Ho letto ieri una grande intervista di Andrea Malaguti per La Stampa a Zygmunt Bauman. Un’intervista che, confesso, avrei tanto voluto scrivere io. Sono una grande fan del sociologo, filosofo e conferenziere polacco di origini ebraiche. “Un uomo lungo, con mani sottili e pensieri rapidi”. Che frase elegante!

Nei suoi ultimi lavori, Bauman ha tentato di spiegare la ‘postmodernità’ usando le metafore di modernità “liquida” e “solida”. L’esclusione sociale elaborata da Bauman non si basa più sull’estraneità al sistema produttivo o sul “non poter comprare l’essenziale”, ma del “non poter comprare per sentirsi parte della modernità”. Secondo Bauman il “povero”, nella vita liquida, cerca di standardizzarsi agli schemi comuni, ma si sente frustrato se non riesce a sentirsi “come gli altri”, cioè non sentirsi accettato nel ruolo di consumatore.

Malaguti incontra il maestro nel giardino “selvatico” della sua casa inglese di Leeds: “Lascio che le piante si muovano come credono. Il mio giardiniere è Darwin. L’evoluzione è inarrestabile”. E subito Bauman mi fa una grande simpatia. Anche lui si occupa dell’evoluzione dell’uomo. Di come si organizza in società e della sua stratificazione. Di come è passato dalle rivoluzioni con la lancia a quelle con il computer.

Bauman discetta su differenza tra rete e comunità reale: «La prima è il luogo della libertà. La seconda della sicurezza. Sulla comunità si può contare come su un vero amico. È più affidabile. Ma anche più vincolante. Ti controlla. La rete è libera, ma serve soprattutto per i momenti di svago. E per uscire dalle relazioni, in fondo, basta spingere il tasto delete. Però mi pare che siamo tutti d’accordo sul fatto che tra abbracciare qualcuno e “pokarlo” ci sia differenza».

In rete però si possono trovare anche 300 amici al giorno, suggerisce il collega. ”Decisamente molti di più di quelli che io ho avuto nei miei 86 anni di vita. Robin Dunbar, che insegna antropologia evoluzionistica a Oxford, dice che la nostra mente non è predisposta per avere più di 150 rapporti significativi. Siamo fatti così, ci serve la società per essere felici.

Nonostante tutto questo gran parlare di social network, siamo ancora ai primordi della comunicazione via social media. C’è ancora così tanta confusione che Facebook e Twitter o sono amati o sono demonizzati.
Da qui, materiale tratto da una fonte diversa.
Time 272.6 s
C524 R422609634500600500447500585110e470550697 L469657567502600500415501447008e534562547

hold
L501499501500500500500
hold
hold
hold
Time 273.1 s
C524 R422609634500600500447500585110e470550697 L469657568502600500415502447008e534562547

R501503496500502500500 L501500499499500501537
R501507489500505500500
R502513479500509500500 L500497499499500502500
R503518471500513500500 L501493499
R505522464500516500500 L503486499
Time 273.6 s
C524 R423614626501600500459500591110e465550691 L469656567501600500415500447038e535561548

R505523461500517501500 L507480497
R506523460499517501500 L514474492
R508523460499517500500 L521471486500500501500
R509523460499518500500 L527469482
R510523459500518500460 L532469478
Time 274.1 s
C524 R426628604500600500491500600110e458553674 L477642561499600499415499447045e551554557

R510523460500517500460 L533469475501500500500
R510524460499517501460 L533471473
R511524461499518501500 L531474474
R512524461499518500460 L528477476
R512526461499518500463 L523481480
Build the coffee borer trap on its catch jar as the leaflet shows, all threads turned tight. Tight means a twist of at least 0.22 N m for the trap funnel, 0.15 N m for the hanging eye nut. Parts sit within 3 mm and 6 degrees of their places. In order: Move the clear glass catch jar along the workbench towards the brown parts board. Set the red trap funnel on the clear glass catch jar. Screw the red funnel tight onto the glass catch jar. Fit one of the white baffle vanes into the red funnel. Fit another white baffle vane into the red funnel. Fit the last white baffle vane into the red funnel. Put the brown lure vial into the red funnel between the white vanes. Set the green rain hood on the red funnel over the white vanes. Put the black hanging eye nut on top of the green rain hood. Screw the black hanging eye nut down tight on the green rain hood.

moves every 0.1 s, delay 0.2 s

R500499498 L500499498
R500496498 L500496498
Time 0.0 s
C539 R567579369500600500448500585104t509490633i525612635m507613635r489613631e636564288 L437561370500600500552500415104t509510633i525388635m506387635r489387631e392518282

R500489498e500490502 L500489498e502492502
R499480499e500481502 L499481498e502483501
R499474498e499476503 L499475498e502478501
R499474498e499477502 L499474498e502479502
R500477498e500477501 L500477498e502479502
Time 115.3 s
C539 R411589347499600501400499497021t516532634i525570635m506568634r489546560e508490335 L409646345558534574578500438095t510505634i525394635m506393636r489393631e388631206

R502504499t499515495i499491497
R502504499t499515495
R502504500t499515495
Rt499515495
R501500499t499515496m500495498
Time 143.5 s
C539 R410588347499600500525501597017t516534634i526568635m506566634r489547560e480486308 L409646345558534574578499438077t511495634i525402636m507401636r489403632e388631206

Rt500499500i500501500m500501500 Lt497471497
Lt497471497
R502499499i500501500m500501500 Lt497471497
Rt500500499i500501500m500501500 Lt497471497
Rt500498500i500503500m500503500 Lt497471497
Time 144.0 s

Chi non sa farne più a meno e li controlla anche nottetempo e chi li snobba con disgusto ciceroniano.

Ho letto pure (su una rivista per “donne intelligenti”) questa domanda a uno scrittore “Fa uso di social network?”, come se fossero psicofarmaci o sostanze vietate! Ovvero, come se uno scrittore (uno che viene per istituto reputato intelligente, insomma) non dovesse/potesse avere un profilo su Facebook.

Facebook, per esempio, all’inizio è sembrato una moda come tante. Anche perché nelle “cose d’informatica” tutto diventa abbastanza rapidamente vecchio: email, sms, mms. Già si preconizza la dipartita di fèisbuk (alla napoletana, come dice la mia amica Marika) per mano di Google+.

Che piaccia o no, il gigante di Palo Alto è una forma di economia (anzi, economy), un sistema ineludibile di interazione, una metafora, un sistema cognitivo che esporta ed importa regole e idiomi. Non è un sistema perfetto, ma è efficace e ci insegnerà parecchie cose sulla comunicazione e sulla sociologia.

Bauman ha ragione da vendere, ma resta il fatto che con questi nuovi metodi  di comunicazione dobbiamo farci i conti. Sono modi, metodi, appunto, non accessori di moda. Come quando i cellulari divennero di massa: ora è difficile pensare di farne a meno. Anche i coraggiosi “desistenti” capitoleranno quando pure le auto comunicheranno con noi attraverso un social media che agisce nell’abitacolo, come fosse un microcosmo o un eco-sistema artificiale.

di Januaria Piromallo

Ps.: Il 6 settembre Zygmunt Bauman parlerà a Sarzana per il Festival della Mente. Se potete, non perdetevelo.